Every time I visit All Are Welcome’s original Northcote bakery, there’s a queue up the street. You’ve got to get there relatively early – its sourdough loaves; pork-and-fennel sausage rolls; and cheese-and-oregano pastries are all usually snapped up by midday.
It’s welcome news, then, that the popular bakery has expanded, opening a second shop just up the road in Thornbury.
Co-owners Mark Free, Aaron Maxwell (both also behind Everyday Coffee) and Boris Portnoy have known for a while that All Are Welcome had outgrown its Northcote, which launched in 2017. And while the menu at the Thornbury spot – which opened in February, closed due to coronavirus, then reopened in May – is similar to Northcote, it isn’t a mirror image of the original.

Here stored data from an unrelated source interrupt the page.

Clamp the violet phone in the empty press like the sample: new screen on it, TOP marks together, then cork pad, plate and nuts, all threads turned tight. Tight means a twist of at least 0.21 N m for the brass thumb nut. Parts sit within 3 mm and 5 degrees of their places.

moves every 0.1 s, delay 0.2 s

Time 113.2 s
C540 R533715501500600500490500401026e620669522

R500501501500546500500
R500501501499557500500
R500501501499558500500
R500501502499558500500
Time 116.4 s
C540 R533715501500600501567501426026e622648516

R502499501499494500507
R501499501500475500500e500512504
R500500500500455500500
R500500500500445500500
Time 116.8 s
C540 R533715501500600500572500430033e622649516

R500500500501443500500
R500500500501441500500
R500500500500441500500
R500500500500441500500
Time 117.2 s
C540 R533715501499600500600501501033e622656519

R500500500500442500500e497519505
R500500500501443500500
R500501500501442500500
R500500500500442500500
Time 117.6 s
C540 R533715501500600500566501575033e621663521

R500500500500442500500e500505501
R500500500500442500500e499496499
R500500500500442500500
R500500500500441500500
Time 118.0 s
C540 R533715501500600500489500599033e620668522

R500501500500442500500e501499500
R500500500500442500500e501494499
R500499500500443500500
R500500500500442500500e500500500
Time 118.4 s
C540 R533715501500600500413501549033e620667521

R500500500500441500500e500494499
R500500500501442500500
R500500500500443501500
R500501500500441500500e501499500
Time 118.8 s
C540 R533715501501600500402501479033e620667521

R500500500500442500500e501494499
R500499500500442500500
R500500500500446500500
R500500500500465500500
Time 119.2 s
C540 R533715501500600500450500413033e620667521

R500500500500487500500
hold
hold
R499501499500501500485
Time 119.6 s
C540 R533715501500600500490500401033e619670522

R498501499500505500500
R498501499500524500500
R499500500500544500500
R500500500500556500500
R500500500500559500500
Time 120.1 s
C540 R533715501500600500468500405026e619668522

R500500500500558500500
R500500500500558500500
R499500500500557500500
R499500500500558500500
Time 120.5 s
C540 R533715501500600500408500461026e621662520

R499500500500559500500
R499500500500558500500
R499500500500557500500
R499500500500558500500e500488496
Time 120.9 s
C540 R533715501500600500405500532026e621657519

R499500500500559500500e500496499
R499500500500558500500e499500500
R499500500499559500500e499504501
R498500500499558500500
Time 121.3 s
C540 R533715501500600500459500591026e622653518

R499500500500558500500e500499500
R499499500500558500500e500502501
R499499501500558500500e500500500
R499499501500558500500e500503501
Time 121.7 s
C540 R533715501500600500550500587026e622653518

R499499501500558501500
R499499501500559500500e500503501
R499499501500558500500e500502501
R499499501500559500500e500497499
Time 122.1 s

Instead, the two rely on each other and work in tandem.
“[The Northcote] bakery cannot be without this bakery,” says Portnoy. “They work to one schedule.”
At 3am every morning, bakers arrive for work at the Northcote shop. At 4am, pastry production kicks off in Thornbury. By 6am, production for the day is complete and the All Are Welcome delivery truck shuttles bread from Northcote to Thornbury, and pastries in the other direction.
Breads include classic sourdough loaves; baguettes; a light linseed rye; and a seeded boule (a round, flattish loaf) peppered with pumpkin, poppy, sesame and sunflower seeds.
There are also croissants made with French butter, including a ham and cheddar version, a cinnamon-spiced one with almond cream, and a pain au chocolat made with dark Belgian chocolate.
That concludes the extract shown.